Imagínense por un momento. La noche africana cubre de calma el sueño de los animales. Varios leones duermen acostados, unos sobre otros, sin más temor que al frío relente de la madrugada.

Dos hembras destacan del grupo por su abultada barriga. La próxima luna, sin más comadrona que su instinto, parirá cada una su propia camada.

De pronto, un ruido les despierta. Del cielo parece llover sabrosa comida. Olisquean la misma. Es carne. Aún está fresca. No lo dudan, comienzan a devorarla con ansia. En el mundo de los depredadores, nunca sabes si el alimento que hoy tienes, lo tendrás también mañana. El hambre nunca perdona.

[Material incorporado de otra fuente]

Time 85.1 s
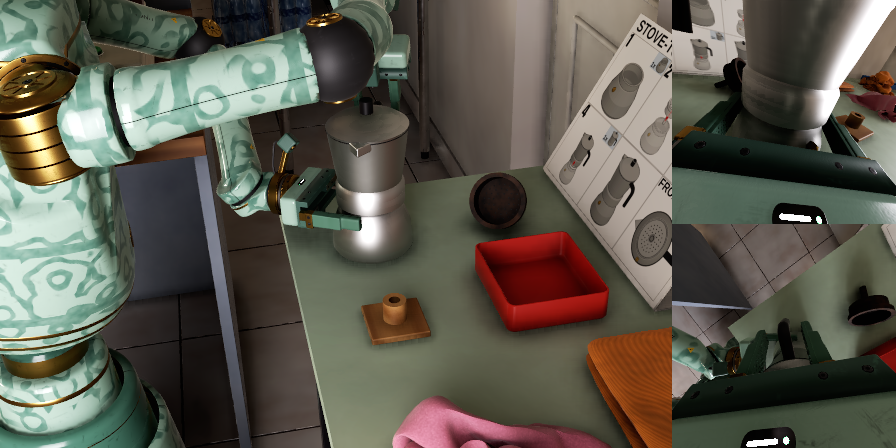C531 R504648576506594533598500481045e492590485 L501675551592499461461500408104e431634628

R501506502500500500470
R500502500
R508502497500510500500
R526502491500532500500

Al otro lado del muro, varios hombres susurran -¡Ya están comiendo!- dice uno de ellos. Son cazadores furtivos que esta vez han cambiado los rifles por un arma más silenciosa y letal. Sí, la carne que les lanzan está envenenada.

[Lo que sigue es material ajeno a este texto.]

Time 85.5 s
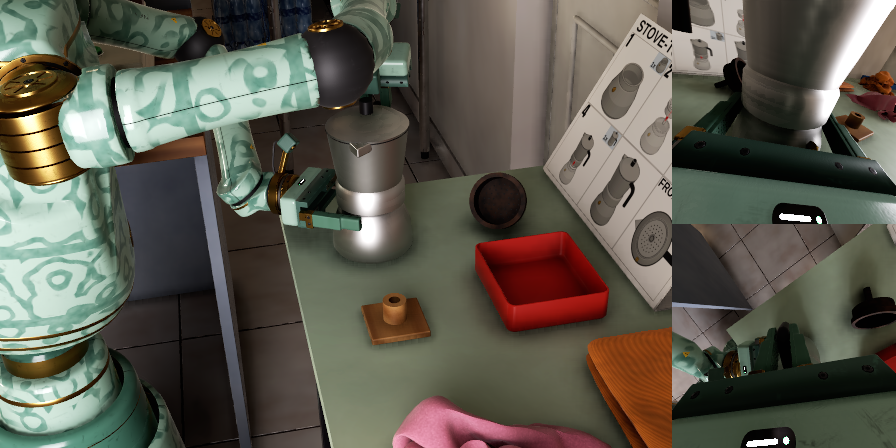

Minutos más tarde, los animales comienzan a caer desplomados. Los hombres se asoman. Los leones se retuercen de dolor en el suelo. Sonríen. El veneno ya recorre sin freno sus cuerpos, mientras la hemorragia interna está haciendo su trabajo.

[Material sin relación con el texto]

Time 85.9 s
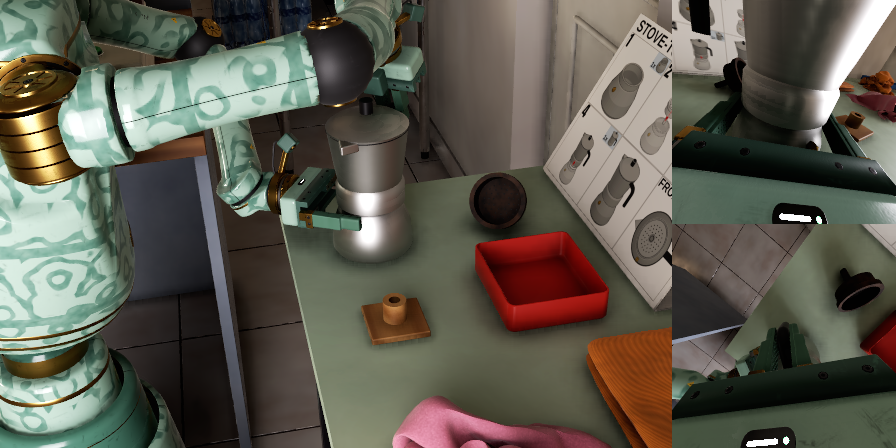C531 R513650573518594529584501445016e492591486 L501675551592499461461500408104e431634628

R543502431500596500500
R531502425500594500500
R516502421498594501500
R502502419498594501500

Saltan dentro. Los animales aún respiran pero sus cuerpos han quedado paralizados. No hay peligro ni tiempo para esperar a que dejen de respirar. Del cinturón desenfundan cuchillos y machetes. No buscan, como otras veces, sus cabezas convertidas en trofeos. Esta vez el encargo es más preciso. Sólo colmillos, patas, garras y hocicos. El comprador, un importante brujo, prometerá fuerza, vigor y agilidad a aquellos que los consuman. Es el mercado que manda y demanda. Sin embargo, el esqueleto de cada uno de los leones aun viajará bastante. En Sudáfrica se venderían a 1.000 euros. No es poco dinero pero, cuando el chamán los envíe a Asia convertidos en pócimas milagrosas, alcanzará cada uno el valor de 60.000 euros. A partir de ahí, sólo resta multiplicar esa cifra por cada uno de los leones caídos. Casi un millón de euros. Es el negocio de la vida o, mejor dicho, de la muerte. No hay piedad cuando el dinero se convierte en crueldad.